Some creatives use their talents to inspire others, and this is definitely the case with London-based writer Dominique Afacan and photographer Helen Cathcart. The two friends founded Bolder in March 2015: a blog whose sole mission is to champion old age. We spoke to them about how Bolder came to life, why it’s important, and which “Bolders” have inspired them the most. In an age that celebrates youth over youthfulness, the work of these friends is both touching and important.
Above: Writer Dominique Afacan (left) & photographer Helen Cathcart (right)
How did the idea for Bolder come to life?
Dominique: I think the honest answer is that we were both scared of getting older – not that we realized that until further down the line. When we started the project it was really to give us a personal project that felt more meaningful than our day-to-day commissioned projects. We both work in the media so we also knew there was a gap in the market for what we were doing.
Helen: I had photographed an amazing woman in her 90s for a magazine, an occurrence which was incredibly unusual. When I told Dom about it she said, ‘this is a gap we need to fill’. We realized it was something that resonated with us both, being scared of getting older and feeling like we were already being labeled ‘old’ in the media’s eyes, even in our 30s.
What do you try and communicate to Bolder readers?
Dominique: That getting older is a gift and life doesn’t progressively deteriorate with age. Most of the people we interview state that they are happier now than ever.
Helen: We are trying to change people’s perceptions of age stereotypes while we are still in a position of having people listen to us. We are all going to get old (if we are lucky) so it’s crazy that we don’t try and make things more positive for our future selves.

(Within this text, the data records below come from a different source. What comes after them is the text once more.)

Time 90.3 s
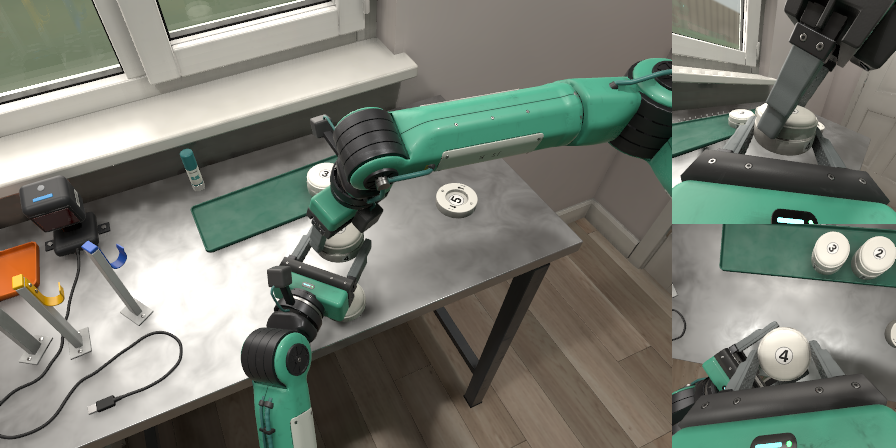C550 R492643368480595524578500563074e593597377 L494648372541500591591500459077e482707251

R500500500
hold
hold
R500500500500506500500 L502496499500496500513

Above: Frances Dunscombe, 83, Model
What are your ambitions for the project?
Dominique: Our mission has always been very simple; to change perceptions about what it means to grow older. The way we achieve that might change: we’re in talks to publish a book for example, and we have started speaking out against ageism at various events, but our message will stay the same.
Helen: To keep finding amazing older people to continue inspiring us, and to make ourselves and our readers have a more positive outlook. As Dom says, we would love Bolder to take the form of a beautiful book eventually.
Why is Bolder important?
Dominique: When we hear teenagers stressing about turning 21, or when we (both in our thirties) are bombarded with media telling us how to turn back the clock, we know that the message we are spreading is vital. Ageism is one of the last accepted forms of discrimination and – spoiler alert – we’re all aging every day! So we’re doing ourselves a favour by changing attitudes.

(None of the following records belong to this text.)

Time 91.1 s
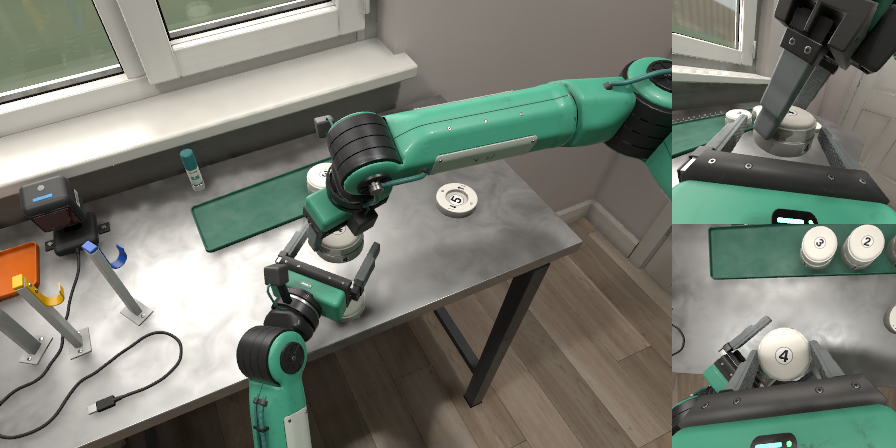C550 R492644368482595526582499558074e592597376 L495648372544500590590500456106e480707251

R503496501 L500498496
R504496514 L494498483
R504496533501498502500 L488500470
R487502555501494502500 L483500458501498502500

Helen: It’s so important to get the media to stop focusing on youth so much as it lasts a relatively short time. This obsession becomes incredibly discriminating, especially for women. We are trying to make what is considered the older demographic much more visible and in a positive way. Bolder is amazing in that it constantly re-educates you on what you think the boundaries are for certain ages and makes you realize age is totally irrelevant.
You call the people you feature “Bolders.” Do you find that any themes have emerged from talking to Bolders about their life?
Dominique: Yes. Many of them have fallen in love later in life, which was so refreshing to hear. Also many still have active sex lives which might surprise some. Other than that, most of the people we interview are passionate about what they do and don’t plan to retire anytime soon.
Helen: A main theme is that they are just all so positive and get on with things. They also haven’t given into preconceived notions of what they are supposed to be like at their age – again, another factor often dictated by the media. They do what they want.
Above: Professor Gordon McVie, 71 (left) & Alan Kitching, 74, Typographer & Graphic designer (right)
Which Bolders have inspired you the most?
Dominique: The cancer specialist Gordon McVie was an absolute joy to interview. He was a ball of energy, full of charisma and totally open and honest with us. His reaction when we asked him if he’d ever stop working was “I have no intention of retiring as we haven’t cured cancer yet.” That stuck with me. Also Frances Dunscombe, who started modeling in her 80s, was a fascinating character who gave us hours of her time. One of her quotes, ‘I only wish I’d realized I was capable of more sooner in life” really resonated with me.
Helen: Alan Kitching (75 years old) resonated with me: he said his creativity was what kept him going and that he always had something to get out of bed for in the morning. Werealizedd that a lot of creative people live very long and rich lives for this reason.